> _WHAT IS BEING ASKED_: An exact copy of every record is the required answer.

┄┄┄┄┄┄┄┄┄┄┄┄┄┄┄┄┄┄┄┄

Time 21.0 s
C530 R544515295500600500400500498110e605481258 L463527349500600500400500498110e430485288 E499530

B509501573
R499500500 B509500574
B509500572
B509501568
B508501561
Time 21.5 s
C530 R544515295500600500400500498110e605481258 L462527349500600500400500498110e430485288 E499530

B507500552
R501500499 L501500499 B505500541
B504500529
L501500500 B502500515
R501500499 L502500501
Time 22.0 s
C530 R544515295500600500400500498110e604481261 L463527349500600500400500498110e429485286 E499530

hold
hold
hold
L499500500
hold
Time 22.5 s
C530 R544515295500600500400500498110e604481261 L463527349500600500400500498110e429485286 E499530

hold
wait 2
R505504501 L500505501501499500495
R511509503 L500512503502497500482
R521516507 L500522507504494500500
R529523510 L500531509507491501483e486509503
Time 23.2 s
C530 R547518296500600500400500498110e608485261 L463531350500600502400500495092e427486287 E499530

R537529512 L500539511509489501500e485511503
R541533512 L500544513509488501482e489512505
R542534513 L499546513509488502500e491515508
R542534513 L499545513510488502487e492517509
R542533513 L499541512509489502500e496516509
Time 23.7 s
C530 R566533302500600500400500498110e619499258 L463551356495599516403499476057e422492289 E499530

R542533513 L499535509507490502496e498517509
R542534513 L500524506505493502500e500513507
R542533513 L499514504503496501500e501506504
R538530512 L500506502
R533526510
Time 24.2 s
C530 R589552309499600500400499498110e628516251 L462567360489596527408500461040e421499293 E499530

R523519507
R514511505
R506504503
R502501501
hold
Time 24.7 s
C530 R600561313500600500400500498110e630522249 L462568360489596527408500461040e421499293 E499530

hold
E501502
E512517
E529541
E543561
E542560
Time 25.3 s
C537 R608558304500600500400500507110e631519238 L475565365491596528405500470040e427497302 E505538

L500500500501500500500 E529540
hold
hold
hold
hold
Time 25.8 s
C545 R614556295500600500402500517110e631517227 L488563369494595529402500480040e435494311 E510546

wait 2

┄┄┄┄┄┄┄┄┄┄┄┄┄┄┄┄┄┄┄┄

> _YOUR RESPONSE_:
Time 21.0 s
C530 R544515295500600500400500498110e605481258 L463527349500600500400500498110e430485288 E499530

B509501573
R499500500 B509500574
B509500572
B509501568
B508501561
Time 21.5 s
C530 R544515295500600500400500498110e605481258 L462527349500600500400500498110e430485288 E499530

B507500552
R501500499 L501500499 B505500541
B504500529
L501500500 B502500515
R501500499 L502500501
Time 22.0 s
C530 R544515295500600500400500498110e604481261 L463527349500600500400500498110e429485286 E499530

hold
hold
hold
L499500500
hold
Time 22.5 s
C530 R544515295500600500400500498110e604481261 L463527349500600500400500498110e429485286 E499530

hold
wait 2
R505504501 L500505501501499500495
R511509503 L500512503502497500482
R521516507 L500522507504494500500
R529523510 L500531509507491501483e486509503
Time 23.2 s
C530 R547518296500600500400500498110e608485261 L463531350500600502400500495092e427486287 E499530

R537529512 L500539511509489501500e485511503
R541533512 L500544513509488501482e489512505
R542534513 L499546513509488502500e491515508
R542534513 L499545513510488502487e492517509
R542533513 L499541512509489502500e496516509
Time 23.7 s
C530 R566533302500600500400500498110e619499258 L463551356495599516403499476057e422492289 E499530

R542533513 L499535509507490502496e498517509
R542534513 L500524506505493502500e500513507
R542533513 L499514504503496501500e501506504
R538530512 L500506502
R533526510
Time 24.2 s
C530 R589552309499600500400499498110e628516251 L462567360489596527408500461040e421499293 E499530

R523519507
R514511505
R506504503
R502501501
hold
Time 24.7 s
C530 R600561313500600500400500498110e630522249 L462568360489596527408500461040e421499293 E499530

hold
E501502
E512517
E529541
E543561
E542560
Time 25.3 s
C537 R608558304500600500400500507110e631519238 L475565365491596528405500470040e427497302 E505538

L500500500501500500500 E529540
hold
hold
hold
hold
Time 25.8 s
C545 R614556295500600500402500517110e631517227 L488563369494595529402500480040e435494311 E510546

wait 2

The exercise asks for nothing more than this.